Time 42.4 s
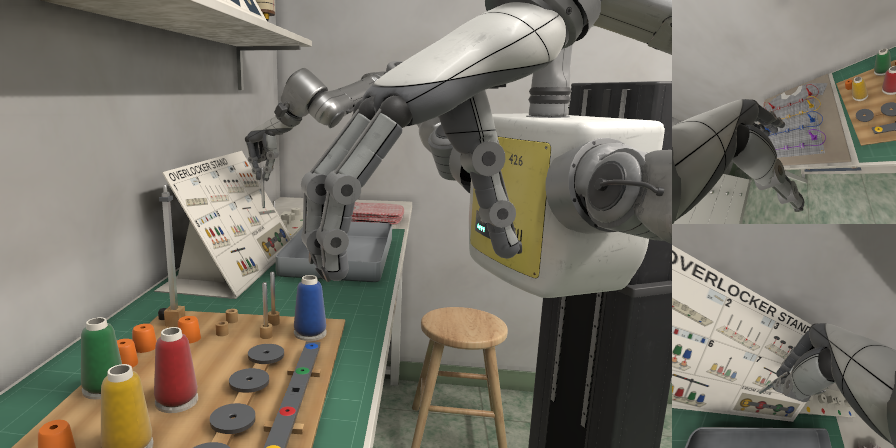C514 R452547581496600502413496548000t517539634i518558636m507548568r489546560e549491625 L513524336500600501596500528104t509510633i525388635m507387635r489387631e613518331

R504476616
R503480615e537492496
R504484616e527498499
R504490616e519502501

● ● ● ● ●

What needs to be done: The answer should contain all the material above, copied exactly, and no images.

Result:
Time 42.4 s
C514 R452547581496600502413496548000t517539634i518558636m507548568r489546560e549491625 L513524336500600501596500528104t509510633i525388635m507387635r489387631e613518331

R504476616
R503480615e537492496
R504484616e527498499
R504490616e519502501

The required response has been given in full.